The latest Irish Times’ Weekend section was enlivened with a picture of Sally Rooney on the cover – windblown hair, red lipstick and a pensive expression – and a headline inside saying, “I support Palestine Action. If this makes me a “supporter of terror” under UK law, so be it”.
Really you hardly needed to read the piece, in which Sally Rooney declares:
“I feel obliged to state that – like the hundreds of of protesters arrested this weekend – I too support Palestine Action….My books, at least for now, are widely available in bookshops and even supermarkets. In recent years the UK’s state broadcaster has also televised two fine adaptations of my novels and therefore regularly pays me residual fees. I want to be clear that I intend to use these proceeds of my work, as well as my public platform generally, to go on supporting Palestine Action and direct action against genocide…To ensure that the British public is made aware of my position, I would happily publish this statement in a UK newspaper – but that would now be illegal.”
So, at a stroke, Sally Rooney has managed to give an endorsement for Palestine Action which is quoted almost everywhere, to put herself on the side of free speech and to make a fool of the Home Secretary, Yvette Cooper. If it hadn’t been for the Government’s foolish decision to proscribe Palestine Action, the Normal People author would be just one more celeb protesting about the (very grim) situation in Gaza. As it is, she is taunting ministers by inviting the “British state” to investigate WH Smith and the BBC for promoting her work and funding her activities.
Personally I can’t read too little Sally Rooney, and I say this on the basis of having read a page or two of Normal People and listened to a reading of a few episodes of her subsequent novel on the radio. This may be unfair but I tried and failed to read more. Less engrossing narrative I have yet to encounter, though I gather it’s enlivened by bits of filth.

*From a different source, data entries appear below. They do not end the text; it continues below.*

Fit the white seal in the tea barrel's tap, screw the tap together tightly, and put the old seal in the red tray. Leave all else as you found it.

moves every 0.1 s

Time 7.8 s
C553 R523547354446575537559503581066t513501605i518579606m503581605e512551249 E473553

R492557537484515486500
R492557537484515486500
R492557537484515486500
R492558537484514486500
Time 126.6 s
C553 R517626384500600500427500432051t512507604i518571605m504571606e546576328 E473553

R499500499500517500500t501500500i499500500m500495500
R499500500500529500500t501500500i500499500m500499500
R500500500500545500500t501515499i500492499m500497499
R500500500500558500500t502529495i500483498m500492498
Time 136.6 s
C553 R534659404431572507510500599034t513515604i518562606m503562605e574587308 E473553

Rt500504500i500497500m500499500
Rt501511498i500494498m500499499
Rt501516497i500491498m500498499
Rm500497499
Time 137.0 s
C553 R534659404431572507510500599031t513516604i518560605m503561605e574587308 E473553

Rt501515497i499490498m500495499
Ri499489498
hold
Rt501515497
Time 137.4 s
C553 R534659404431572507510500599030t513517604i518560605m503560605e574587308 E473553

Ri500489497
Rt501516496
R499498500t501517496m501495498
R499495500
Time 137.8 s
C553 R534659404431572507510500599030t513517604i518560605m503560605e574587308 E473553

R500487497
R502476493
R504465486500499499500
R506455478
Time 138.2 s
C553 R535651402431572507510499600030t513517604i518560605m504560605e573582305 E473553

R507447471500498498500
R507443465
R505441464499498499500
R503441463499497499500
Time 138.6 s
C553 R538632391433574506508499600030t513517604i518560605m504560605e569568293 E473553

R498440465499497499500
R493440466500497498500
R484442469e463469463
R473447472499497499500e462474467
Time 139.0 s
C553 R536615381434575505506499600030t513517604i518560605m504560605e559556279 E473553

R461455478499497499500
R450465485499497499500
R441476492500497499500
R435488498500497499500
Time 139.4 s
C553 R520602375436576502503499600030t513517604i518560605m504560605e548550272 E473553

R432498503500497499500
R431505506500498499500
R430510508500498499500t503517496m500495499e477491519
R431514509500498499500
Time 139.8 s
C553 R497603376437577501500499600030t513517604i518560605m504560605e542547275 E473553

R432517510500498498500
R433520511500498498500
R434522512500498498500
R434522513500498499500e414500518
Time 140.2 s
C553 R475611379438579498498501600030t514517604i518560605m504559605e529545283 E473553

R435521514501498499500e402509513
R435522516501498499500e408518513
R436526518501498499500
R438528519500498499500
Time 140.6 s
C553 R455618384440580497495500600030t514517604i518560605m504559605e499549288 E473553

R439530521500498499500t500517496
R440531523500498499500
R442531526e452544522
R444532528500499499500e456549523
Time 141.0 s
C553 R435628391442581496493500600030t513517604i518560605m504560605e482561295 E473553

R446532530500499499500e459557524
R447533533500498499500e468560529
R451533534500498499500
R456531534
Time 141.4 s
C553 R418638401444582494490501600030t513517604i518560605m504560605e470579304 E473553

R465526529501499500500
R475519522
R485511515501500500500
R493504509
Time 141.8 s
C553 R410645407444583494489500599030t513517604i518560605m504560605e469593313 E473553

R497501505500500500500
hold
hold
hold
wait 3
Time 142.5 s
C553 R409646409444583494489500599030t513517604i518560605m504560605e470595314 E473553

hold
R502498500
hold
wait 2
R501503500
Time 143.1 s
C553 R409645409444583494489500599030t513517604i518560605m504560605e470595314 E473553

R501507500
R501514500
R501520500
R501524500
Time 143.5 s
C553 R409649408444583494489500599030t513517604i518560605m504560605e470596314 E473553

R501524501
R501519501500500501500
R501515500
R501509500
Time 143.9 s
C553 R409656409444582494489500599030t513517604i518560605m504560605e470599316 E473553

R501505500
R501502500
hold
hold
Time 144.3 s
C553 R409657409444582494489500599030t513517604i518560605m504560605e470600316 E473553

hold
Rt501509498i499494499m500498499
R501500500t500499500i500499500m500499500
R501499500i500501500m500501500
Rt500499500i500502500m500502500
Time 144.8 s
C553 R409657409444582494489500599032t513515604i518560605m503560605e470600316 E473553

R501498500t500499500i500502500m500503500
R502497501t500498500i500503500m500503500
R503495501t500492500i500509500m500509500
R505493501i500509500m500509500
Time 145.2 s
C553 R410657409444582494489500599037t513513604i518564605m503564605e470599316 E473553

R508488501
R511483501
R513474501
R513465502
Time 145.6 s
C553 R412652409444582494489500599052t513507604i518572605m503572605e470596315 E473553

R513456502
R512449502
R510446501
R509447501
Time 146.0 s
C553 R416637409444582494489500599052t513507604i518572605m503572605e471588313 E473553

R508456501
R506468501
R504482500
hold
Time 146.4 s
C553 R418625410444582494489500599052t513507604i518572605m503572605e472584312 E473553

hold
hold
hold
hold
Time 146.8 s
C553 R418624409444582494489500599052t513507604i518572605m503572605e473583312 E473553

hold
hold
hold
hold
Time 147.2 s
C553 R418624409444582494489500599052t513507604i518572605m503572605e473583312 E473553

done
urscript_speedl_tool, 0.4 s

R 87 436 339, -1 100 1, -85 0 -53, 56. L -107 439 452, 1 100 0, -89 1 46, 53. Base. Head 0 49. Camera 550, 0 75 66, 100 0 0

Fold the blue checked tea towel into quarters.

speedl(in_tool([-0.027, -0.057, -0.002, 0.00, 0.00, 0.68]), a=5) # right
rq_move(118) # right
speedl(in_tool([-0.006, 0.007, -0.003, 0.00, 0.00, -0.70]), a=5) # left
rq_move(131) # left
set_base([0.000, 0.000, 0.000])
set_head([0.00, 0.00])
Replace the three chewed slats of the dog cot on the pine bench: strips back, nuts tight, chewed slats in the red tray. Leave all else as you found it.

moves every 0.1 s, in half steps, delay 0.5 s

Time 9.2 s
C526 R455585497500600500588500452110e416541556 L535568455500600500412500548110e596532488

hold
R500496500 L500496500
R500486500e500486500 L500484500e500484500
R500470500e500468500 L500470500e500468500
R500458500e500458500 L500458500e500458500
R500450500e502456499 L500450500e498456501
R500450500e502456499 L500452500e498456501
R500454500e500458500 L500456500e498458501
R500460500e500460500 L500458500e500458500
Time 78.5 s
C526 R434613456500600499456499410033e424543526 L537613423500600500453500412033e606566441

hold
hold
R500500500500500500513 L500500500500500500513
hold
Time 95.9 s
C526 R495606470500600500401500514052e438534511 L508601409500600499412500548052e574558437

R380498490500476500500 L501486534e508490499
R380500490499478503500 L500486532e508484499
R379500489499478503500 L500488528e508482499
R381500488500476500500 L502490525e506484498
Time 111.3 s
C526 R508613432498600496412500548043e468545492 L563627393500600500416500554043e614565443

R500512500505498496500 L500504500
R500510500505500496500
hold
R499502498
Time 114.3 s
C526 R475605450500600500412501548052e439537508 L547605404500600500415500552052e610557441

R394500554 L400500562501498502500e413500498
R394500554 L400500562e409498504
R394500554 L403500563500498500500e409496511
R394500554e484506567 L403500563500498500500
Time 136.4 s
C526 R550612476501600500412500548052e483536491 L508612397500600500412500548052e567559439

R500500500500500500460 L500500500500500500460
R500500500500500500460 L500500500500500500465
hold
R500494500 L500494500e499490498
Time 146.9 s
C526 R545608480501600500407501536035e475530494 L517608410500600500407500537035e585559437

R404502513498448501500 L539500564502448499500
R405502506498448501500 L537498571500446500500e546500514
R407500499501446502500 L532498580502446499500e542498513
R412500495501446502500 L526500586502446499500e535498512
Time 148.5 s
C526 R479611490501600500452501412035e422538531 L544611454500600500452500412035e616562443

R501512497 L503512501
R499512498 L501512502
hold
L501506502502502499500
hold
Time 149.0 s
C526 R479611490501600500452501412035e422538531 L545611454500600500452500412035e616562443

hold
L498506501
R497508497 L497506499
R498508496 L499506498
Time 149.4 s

The author herself is plainly intelligent and articulate as well as being that rare beast in contemporary letters, a Marxist, but it’s not enough to make her characters engaging or likeable. She is, I’d say, a symptom of the problem of the contemporary novel in which not a great deal happens to not very fascinating people yet the reader feels obliged to hang on in there anyway on the basis that everyone says it’s really good.
Still, Sally is a notable member of the contemporary pantheon of celebrated British and Irish authors – I wish that were higher praise – and where she leads, others may follow. How long before other writers and actors of a liberal persuasion similarly defy the Home Secretary to prosecute them for funding a terror group by giving money to Palestine Action?
As it is, activist pensioners are much in demand to be very publicly arrested for carrying placards supporting the organisation – this is on the basis that a criminal record won’t do them much harm at their age. What a waste of police time and court time.
The Campaign for Nuclear Disarmament was forever engaged in disrupting activities but nobody thought of proscribing them
Palestine Action has allegedly engaged in acts of criminal damage, notably when some of its members were charged with spray painting fighter planes at RAF Brize Norton. The notion, however, that it is a terrorist group on a par with the IRA or Islamic State is nonsense. It’s like Just Stop Oil or the other aggressively activist environmental groups which do their best to commit very public acts of damage to publicise the cause. The way to deal with this is to arrest people for criminal damage, not for belonging to the organisation, or for expressing support for it. So if someone chucks a tin of soup at an important painting, spray-paints fighter jets or glues themselves to the motorway, you deal with that through the existing criminal law. Then you hope very much that if convicted, the judge hearing the case will throw the book at them. The Campaign for Nuclear Disarmament was forever engaged in disrupting activities at bases associated with nuclear weapons, but nobody thought of proscribing them – that would have looked like proscribing free protest on the issue of nuclear weapons. Why is this government more trigger happy than Mrs Thatcher’s in the 1980s?
Proscribing Palestine Action – whether you agree with the organisation’s goals or not – was a mistake on the part of a Home Secretary who wants to look tough but simply isn’t: witness her abject failure to stop the migrant boat crossings. And government by gesture is bad politics. Sally Rooney is absolutely entitled to sound off about the dreadful situation in Gaza, but giving her the opportunity to taunt the Government with her financial support for Palestine Action is to give her the unearned gift of publicity.
She is in the very agreeable position of defying the state by making a donation and then sounding off about it in an Irish paper. Are the police meant to arrest her the next time she lands in London? Don’t they have better things to do? It’s time for the Home Secretary to execute that useful and familiar political manoeuvre, the U-turn, and lift the ban on Palestine Action. Then it should monitor its activities like hawks.